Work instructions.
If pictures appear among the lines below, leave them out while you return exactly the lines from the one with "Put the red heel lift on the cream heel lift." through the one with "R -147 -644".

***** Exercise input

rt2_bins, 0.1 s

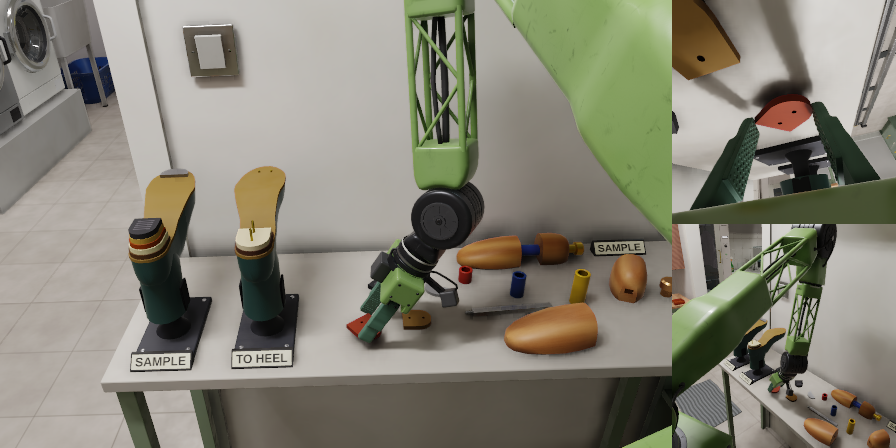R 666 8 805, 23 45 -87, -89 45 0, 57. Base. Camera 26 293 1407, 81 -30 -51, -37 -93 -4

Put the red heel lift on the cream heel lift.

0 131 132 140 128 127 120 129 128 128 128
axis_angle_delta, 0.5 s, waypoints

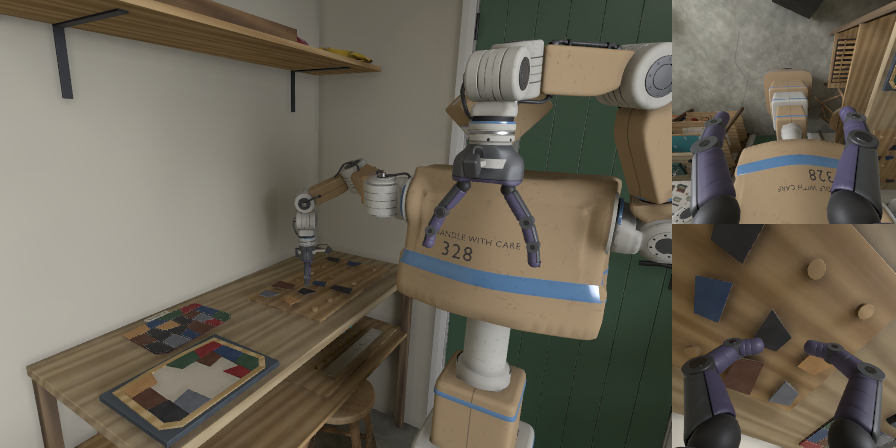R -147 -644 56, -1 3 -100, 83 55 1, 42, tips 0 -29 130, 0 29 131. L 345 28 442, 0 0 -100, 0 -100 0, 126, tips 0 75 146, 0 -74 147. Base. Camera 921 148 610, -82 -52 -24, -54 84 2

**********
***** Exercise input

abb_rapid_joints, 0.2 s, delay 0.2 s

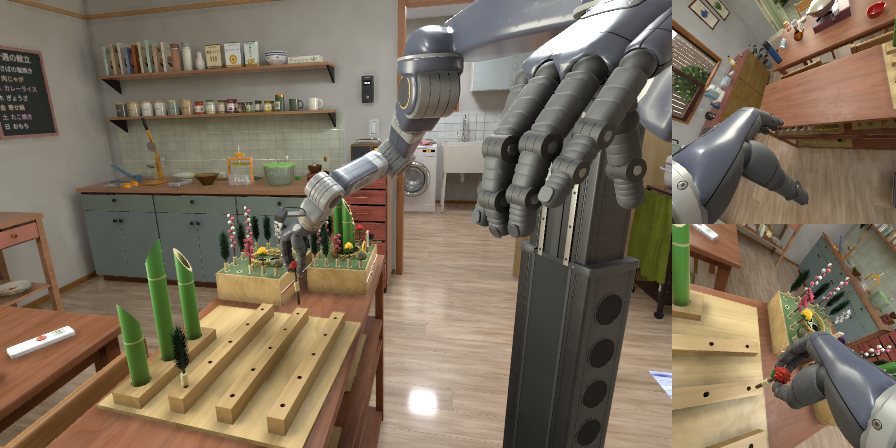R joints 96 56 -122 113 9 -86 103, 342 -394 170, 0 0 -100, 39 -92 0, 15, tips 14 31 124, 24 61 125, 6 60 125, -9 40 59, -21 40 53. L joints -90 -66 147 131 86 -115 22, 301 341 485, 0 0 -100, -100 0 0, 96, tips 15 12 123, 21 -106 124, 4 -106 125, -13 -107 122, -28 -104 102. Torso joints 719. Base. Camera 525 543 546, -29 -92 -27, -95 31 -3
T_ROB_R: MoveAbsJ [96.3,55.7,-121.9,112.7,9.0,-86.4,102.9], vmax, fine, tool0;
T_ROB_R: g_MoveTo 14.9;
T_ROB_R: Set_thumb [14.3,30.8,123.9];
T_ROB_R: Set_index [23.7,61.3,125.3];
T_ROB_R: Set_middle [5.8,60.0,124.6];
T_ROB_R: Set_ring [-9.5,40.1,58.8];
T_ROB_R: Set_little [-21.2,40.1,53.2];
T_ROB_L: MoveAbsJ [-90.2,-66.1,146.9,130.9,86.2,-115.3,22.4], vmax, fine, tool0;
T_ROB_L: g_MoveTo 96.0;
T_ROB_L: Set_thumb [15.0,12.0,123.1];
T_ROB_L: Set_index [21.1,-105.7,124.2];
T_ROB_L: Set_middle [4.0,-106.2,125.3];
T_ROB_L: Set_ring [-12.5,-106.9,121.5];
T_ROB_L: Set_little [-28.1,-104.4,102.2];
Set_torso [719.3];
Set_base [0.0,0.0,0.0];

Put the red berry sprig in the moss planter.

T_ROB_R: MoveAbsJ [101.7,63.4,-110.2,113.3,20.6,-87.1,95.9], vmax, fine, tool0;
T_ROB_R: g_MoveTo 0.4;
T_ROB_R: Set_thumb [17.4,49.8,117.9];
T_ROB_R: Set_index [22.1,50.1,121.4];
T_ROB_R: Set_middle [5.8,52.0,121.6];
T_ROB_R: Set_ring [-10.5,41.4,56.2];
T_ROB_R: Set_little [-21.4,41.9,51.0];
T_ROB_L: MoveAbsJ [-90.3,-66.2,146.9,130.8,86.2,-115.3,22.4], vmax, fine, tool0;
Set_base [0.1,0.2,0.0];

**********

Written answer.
Put the red heel lift on the cream heel lift.

0 131 132 140 128 127 120 129 128 128 128
axis_angle_delta, 0.5 s, waypoints

R -147 -644 56, -1 3 -100, 83 55 1, 42, tips 0 -29 130, 0 29 131. L 345 28 442, 0 0 -100, 0 -100 0, 126, tips 0 75 146, 0 -74 147. Base. Camera 921 148 610, -82 -52 -24, -54 84 2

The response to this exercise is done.